January 02, 2024

Up to Seven Years for Poetry


Up to Seven Years for Poetry
A penitential center in Moscow.  Senate of Russian Federation, Flickr.

On December 28, Russian poets Artem Kamardin and Yegor Shtovba have been handed prison sentences for their anti-war poems, with Kamardin receiving seven years and Shtovba receiving five years and six months in a penal colony. Another poet involved in the case, Nikolay Dayneko, received a four-year prison sentence earlier.
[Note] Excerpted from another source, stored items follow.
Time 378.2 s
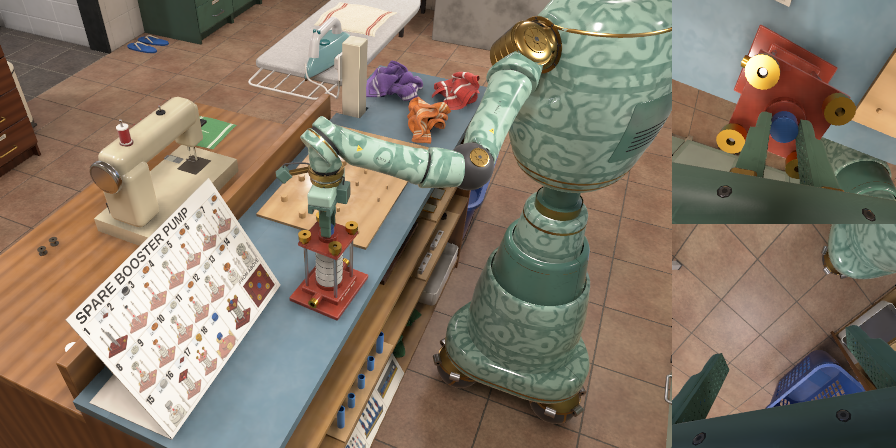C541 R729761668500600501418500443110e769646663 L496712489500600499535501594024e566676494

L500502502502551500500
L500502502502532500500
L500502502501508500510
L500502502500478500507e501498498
The Moscow court found the poets guilty of "group incitement of hostility" toward members of the armed formations of the self-proclaimed separatist republics of the LPR and DPR, as well as calls for activities against the security of the state. The charges stemmed from the poets reading anti-war poems in Moscow's city center during the September 2022 Mayakovsliye Chteniya (Mayakovsky poetry readings), a traditional cultural event where poets gather at the monument to Vladimir Mayakovsky to read poems publicly.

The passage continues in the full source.